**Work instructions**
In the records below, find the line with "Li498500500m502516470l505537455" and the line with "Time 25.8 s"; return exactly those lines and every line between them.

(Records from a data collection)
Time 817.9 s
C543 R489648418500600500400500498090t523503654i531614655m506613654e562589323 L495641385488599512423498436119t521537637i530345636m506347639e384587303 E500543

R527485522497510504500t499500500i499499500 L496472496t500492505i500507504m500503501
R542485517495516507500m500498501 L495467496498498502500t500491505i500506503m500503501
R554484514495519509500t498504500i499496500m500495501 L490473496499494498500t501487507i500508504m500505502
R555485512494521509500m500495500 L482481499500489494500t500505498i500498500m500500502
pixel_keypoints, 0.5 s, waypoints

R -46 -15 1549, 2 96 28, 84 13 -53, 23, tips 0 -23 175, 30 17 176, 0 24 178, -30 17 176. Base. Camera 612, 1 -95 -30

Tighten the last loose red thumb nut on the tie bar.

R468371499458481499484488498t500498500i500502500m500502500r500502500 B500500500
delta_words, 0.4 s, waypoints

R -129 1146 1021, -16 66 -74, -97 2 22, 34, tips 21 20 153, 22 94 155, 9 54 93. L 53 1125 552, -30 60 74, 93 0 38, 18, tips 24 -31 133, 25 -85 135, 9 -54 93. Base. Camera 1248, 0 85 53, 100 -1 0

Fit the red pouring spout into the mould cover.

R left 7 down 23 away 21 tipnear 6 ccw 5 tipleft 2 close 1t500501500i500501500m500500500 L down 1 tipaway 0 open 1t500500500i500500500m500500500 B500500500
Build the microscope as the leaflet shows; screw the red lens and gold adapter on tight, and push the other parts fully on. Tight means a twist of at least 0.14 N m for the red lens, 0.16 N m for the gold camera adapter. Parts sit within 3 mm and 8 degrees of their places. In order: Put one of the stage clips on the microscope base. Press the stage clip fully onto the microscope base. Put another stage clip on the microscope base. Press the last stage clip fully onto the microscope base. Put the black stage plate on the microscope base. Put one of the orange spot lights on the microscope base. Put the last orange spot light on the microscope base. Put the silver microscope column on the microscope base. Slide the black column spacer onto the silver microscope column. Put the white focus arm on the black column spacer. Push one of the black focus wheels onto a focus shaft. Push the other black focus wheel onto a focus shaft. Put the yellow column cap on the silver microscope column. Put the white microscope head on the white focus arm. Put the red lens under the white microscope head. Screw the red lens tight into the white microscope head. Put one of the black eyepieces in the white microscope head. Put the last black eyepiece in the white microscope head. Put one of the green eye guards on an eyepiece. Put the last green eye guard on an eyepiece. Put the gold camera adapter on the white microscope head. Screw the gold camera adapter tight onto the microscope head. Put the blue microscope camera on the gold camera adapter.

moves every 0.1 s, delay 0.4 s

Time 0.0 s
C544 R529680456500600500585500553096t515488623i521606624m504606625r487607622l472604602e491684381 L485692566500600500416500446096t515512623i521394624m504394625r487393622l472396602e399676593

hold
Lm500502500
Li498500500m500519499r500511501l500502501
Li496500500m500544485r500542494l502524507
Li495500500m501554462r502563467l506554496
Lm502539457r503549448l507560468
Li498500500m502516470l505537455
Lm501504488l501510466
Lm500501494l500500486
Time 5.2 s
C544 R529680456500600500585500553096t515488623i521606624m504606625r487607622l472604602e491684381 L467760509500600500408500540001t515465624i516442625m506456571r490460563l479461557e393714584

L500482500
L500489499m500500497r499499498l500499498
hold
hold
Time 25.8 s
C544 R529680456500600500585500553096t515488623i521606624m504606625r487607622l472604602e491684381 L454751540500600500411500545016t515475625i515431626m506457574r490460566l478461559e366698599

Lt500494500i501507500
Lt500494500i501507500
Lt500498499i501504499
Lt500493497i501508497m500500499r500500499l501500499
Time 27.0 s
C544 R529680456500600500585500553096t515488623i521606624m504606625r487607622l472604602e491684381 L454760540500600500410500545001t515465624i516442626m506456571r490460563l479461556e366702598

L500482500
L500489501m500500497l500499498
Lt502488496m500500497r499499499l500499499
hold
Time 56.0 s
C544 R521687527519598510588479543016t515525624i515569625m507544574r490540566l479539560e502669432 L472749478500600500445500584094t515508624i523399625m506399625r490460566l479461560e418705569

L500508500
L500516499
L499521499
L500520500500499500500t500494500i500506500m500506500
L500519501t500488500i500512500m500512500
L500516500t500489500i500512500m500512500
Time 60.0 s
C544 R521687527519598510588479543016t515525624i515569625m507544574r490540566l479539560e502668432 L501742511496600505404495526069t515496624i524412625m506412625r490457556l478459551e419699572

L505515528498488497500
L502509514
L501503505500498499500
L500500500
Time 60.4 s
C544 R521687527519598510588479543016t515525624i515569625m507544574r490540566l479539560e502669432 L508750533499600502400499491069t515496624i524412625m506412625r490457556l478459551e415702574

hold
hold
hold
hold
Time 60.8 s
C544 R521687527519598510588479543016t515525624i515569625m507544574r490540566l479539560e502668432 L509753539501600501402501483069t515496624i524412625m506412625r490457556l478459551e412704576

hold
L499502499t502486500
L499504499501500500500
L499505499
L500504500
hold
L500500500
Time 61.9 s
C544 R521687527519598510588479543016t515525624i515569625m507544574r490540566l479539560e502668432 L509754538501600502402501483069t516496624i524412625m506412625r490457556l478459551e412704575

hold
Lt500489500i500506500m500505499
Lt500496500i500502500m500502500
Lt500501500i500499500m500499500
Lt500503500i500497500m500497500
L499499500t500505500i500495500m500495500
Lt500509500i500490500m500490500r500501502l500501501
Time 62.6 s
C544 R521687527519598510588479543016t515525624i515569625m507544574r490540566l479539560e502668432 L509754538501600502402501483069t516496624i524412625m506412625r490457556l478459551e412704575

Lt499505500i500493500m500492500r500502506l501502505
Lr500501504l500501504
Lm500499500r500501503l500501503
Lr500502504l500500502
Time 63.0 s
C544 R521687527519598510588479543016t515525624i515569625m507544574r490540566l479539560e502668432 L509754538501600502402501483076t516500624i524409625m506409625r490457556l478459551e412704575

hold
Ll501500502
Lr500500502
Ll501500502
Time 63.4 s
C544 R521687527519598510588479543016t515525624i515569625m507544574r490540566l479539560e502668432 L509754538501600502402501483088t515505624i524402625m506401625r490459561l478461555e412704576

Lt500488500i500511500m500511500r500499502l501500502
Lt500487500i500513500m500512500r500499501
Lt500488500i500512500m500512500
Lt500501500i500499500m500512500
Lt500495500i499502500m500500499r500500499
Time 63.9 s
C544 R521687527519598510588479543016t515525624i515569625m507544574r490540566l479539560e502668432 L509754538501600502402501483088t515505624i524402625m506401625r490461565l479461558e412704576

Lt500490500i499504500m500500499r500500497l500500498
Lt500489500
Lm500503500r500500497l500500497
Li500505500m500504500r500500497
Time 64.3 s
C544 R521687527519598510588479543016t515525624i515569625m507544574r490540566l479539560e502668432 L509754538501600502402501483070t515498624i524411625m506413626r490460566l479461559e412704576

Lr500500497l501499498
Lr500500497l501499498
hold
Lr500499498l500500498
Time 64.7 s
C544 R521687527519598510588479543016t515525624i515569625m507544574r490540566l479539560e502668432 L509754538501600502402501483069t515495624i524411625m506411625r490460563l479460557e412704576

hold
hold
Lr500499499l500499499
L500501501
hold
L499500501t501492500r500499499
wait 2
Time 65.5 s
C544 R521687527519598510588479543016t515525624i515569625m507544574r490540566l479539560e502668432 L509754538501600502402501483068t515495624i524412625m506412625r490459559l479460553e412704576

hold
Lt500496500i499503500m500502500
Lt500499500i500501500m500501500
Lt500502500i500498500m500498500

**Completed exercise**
Li498500500m502516470l505537455
Lm501504488l501510466
Lm500501494l500500486
Time 5.2 s
C544 R529680456500600500585500553096t515488623i521606624m504606625r487607622l472604602e491684381 L467760509500600500408500540001t515465624i516442625m506456571r490460563l479461557e393714584

L500482500
L500489499m500500497r499499498l500499498
hold
hold
Time 25.8 s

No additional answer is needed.